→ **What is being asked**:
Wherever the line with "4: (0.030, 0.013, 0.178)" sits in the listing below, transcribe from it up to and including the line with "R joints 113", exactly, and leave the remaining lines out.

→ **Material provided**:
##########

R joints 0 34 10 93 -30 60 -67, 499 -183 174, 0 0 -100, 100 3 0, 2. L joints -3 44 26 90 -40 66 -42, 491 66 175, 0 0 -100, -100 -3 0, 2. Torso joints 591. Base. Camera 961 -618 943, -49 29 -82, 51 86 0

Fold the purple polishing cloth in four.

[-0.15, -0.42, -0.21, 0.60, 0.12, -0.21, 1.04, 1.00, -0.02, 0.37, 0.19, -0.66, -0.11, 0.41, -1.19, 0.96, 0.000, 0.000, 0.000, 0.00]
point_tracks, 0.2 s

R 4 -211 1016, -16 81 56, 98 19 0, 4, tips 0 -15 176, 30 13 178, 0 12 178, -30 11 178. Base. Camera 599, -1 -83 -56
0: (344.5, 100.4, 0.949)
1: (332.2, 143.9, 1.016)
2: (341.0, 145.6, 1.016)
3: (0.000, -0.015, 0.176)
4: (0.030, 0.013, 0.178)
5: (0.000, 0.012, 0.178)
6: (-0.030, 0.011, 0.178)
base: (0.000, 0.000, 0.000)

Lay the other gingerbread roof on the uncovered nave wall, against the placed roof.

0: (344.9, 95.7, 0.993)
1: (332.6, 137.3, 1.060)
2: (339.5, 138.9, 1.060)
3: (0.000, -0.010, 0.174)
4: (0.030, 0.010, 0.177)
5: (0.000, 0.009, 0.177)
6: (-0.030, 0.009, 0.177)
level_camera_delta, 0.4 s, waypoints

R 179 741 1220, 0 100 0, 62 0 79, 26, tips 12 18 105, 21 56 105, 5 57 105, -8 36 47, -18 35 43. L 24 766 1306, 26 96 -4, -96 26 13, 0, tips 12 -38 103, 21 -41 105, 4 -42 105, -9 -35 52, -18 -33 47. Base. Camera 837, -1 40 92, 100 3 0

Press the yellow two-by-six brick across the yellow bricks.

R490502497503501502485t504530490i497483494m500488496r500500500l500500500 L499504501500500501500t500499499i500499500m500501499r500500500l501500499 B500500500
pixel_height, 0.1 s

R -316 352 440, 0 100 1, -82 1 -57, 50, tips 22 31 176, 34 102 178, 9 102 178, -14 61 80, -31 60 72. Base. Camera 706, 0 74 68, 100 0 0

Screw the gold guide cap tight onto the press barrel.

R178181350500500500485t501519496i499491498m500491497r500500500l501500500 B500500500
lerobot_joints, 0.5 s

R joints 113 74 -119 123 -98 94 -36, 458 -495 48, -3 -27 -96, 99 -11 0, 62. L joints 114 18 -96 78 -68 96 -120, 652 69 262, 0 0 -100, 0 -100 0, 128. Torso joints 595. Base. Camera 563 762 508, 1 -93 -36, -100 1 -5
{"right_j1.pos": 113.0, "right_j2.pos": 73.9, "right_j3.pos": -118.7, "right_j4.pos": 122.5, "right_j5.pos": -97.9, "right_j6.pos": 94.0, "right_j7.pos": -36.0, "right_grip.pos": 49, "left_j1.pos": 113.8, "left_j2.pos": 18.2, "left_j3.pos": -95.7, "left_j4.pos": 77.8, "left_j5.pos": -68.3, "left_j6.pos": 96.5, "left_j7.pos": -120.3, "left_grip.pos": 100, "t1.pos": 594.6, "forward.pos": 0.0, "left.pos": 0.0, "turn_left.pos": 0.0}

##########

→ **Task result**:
4: (0.030, 0.013, 0.178)
5: (0.000, 0.012, 0.178)
6: (-0.030, 0.011, 0.178)
base: (0.000, 0.000, 0.000)

Lay the other gingerbread roof on the uncovered nave wall, against the placed roof.

0: (344.9, 95.7, 0.993)
1: (332.6, 137.3, 1.060)
2: (339.5, 138.9, 1.060)
3: (0.000, -0.010, 0.174)
4: (0.030, 0.010, 0.177)
5: (0.000, 0.009, 0.177)
6: (-0.030, 0.009, 0.177)
level_camera_delta, 0.4 s, waypoints

R 179 741 1220, 0 100 0, 62 0 79, 26, tips 12 18 105, 21 56 105, 5 57 105, -8 36 47, -18 35 43. L 24 766 1306, 26 96 -4, -96 26 13, 0, tips 12 -38 103, 21 -41 105, 4 -42 105, -9 -35 52, -18 -33 47. Base. Camera 837, -1 40 92, 100 3 0

Press the yellow two-by-six brick across the yellow bricks.

R490502497503501502485t504530490i497483494m500488496r500500500l500500500 L499504501500500501500t500499499i500499500m500501499r500500500l501500499 B500500500
pixel_height, 0.1 s

R -316 352 440, 0 100 1, -82 1 -57, 50, tips 22 31 176, 34 102 178, 9 102 178, -14 61 80, -31 60 72. Base. Camera 706, 0 74 68, 100 0 0

Screw the gold guide cap tight onto the press barrel.

R178181350500500500485t501519496i499491498m500491497r500500500l501500500 B500500500
lerobot_joints, 0.5 s

R joints 113 74 -119 123 -98 94 -36, 458 -495 48, -3 -27 -96, 99 -11 0, 62. L joints 114 18 -96 78 -68 96 -120, 652 69 262, 0 0 -100, 0 -100 0, 128. Torso joints 595. Base. Camera 563 762 508, 1 -93 -36, -100 1 -5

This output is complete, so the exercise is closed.